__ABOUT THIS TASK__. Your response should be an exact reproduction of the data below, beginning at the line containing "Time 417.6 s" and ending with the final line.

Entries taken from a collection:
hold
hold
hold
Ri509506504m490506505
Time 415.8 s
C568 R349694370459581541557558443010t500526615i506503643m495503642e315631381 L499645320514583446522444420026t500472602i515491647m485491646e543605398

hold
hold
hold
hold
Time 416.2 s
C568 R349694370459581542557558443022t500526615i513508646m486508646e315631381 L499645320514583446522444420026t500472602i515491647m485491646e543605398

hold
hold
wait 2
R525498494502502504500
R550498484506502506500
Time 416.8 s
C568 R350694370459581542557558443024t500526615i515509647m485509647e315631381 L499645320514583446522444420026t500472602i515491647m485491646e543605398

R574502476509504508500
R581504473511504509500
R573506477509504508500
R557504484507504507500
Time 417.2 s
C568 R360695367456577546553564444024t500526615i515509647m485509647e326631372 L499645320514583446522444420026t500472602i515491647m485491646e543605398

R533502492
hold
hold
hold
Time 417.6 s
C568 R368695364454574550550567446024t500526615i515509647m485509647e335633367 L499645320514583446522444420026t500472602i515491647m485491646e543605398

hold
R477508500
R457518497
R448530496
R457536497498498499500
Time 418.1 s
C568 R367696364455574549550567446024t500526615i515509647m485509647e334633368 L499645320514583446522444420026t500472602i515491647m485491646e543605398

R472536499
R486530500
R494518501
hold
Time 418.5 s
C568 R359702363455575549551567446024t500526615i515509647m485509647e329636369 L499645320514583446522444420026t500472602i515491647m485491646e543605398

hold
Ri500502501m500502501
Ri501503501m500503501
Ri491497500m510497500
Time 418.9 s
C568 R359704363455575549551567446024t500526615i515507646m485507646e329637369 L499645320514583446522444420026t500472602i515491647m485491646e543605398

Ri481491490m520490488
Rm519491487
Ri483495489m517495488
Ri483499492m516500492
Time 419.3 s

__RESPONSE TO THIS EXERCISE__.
Time 417.6 s
C568 R368695364454574550550567446024t500526615i515509647m485509647e335633367 L499645320514583446522444420026t500472602i515491647m485491646e543605398

hold
R477508500
R457518497
R448530496
R457536497498498499500
Time 418.1 s
C568 R367696364455574549550567446024t500526615i515509647m485509647e334633368 L499645320514583446522444420026t500472602i515491647m485491646e543605398

R472536499
R486530500
R494518501
hold
Time 418.5 s
C568 R359702363455575549551567446024t500526615i515509647m485509647e329636369 L499645320514583446522444420026t500472602i515491647m485491646e543605398

hold
Ri500502501m500502501
Ri501503501m500503501
Ri491497500m510497500
Time 418.9 s
C568 R359704363455575549551567446024t500526615i515507646m485507646e329637369 L499645320514583446522444420026t500472602i515491647m485491646e543605398

Ri481491490m520490488
Rm519491487
Ri483495489m517495488
Ri483499492m516500492
Time 419.3 s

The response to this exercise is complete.